Just to give you a sense of how the 5% example above behaves, here is what distribution looks like

key | $destination
----+-------------
1   |   current
2   |   current
3   |   current
4   |   current
5   |   current
6   |   current
7   |   current
8   |   new
9   |   current
10  |   new

Since split_client creates a variable you can use it in our beloved map to construct more complex examples like this:

http {
    upstream current {
        server http://backend1/;
        server http://backend2/;
    }

    upstream new {
        server http://newone.team.svc/ max_fails=0;
    }

    split_clients $arg_key $new_api {
        5% 1;
        *  0;
    }

    map $new_api:$cookie_app_switch $destination {
        ~.*:1 new;
        ~0:.* current;
        ~1:.* new;
    }

    server {
        # ...
        location /api {
            proxy_pass http://$destination/;
        }
    }
}

In this example, we are combining the value from the split_clients distribution with the value of the app_switch cookie. If the cookie is set to 1, we set $destination to new upstream. Otherwise, we look into the value from split_clients. This is a kind of feature flag to test the new system in production - everyone with the cookie set will always get responses from the new upstream.
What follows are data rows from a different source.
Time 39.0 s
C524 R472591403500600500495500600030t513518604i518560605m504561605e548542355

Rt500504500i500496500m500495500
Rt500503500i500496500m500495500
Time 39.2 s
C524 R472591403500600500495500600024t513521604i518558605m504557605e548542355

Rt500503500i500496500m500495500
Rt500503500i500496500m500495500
The distribution of the keys is consistent. If you’ve used API key for split_clients then the user with the same API key will always be placed into the same group.

With this configuration, you can diverge traffic to the new system starting with some small percentage and gradually increment the percentage. The little downside here is that you have to change the percentage value in the config and reload nginx with nginx -s reload to apply it - there is no builtin API for that.
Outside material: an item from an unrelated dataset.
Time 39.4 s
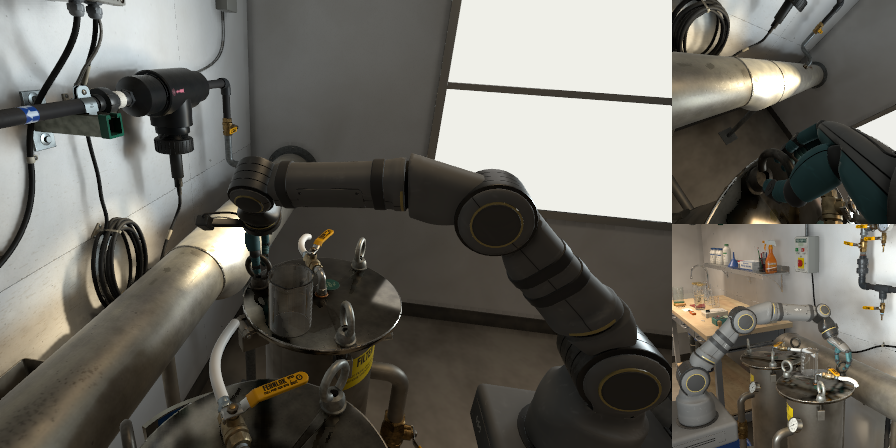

Now, let’s talk about nginx logging.

Structured logs

Collecting logs from nginx is a great idea because it’s usually an entrypoint for the clients' traffic and so it can report actual service experience as customers see it.

To get any profit from logs they should be collected in some central place like Elastic stack or Splunk where you can easily query and even build decent analytics from it. These log management tools require structured data but nginx by default is logging in the so-called “combined” log format which is an unstructured mess that is expensive to parse.

The solution to this is simple - configure structured logging for nginx. We can do this with the log_format directive. I always log in JSON format because it’s understood universally. Here is how to configure JSON logging for nginx:

http {
    # ...
    log_format json escape=json '{'
        '"server_name": "billing-proxy",'
        '"ts":"$time_iso8601",'
        '"remote_addr":"$remote_addr","host":"$host","origin":"$http_origin","url":"$request_uri",'
        '"request_id":"$request_id","upstream":"$upstream_addr",'
        '"response_size":"$body_bytes_sent","upstream_response_time":"$upstream_response_time","request_time":"$request_time",'
        '"status":"$status"'
        '}';
    # ...
}

Yes, it’s not the prettiest thing in the world but it does the job. You can use any variables in the format - builtin in nginx and your own that you defined with the map directive.

I use implicit string concatenation here to make it more readable - there are multiple single-quoted strings one after another that nginx will glue together. Inside each string, I use double-quoted strings for JSON fields and values.

The escape=json option will replace non-printable chars like newlines with escaped values, e.g. \n. Quotes and backslash will be escaped too.

With this log format, you don’t need to use the grok filter in logstash and painfully parse logs into some structure. If nginx is running in kubernetes all you have to do is:

filter {
    json {
        source => "log"
        remove_field => ["log"]
    }
}

Because logs from containers are wrapped in the JSON where the log message is store in the "log" field)

Conclusion

And that’s a wrap for my nginx experience so far. I’ve written about nginx mirroring, shared a few features useful when you develop backends behind nginx and here I’m dumping the rest of my knowledge gained while using nginx in production.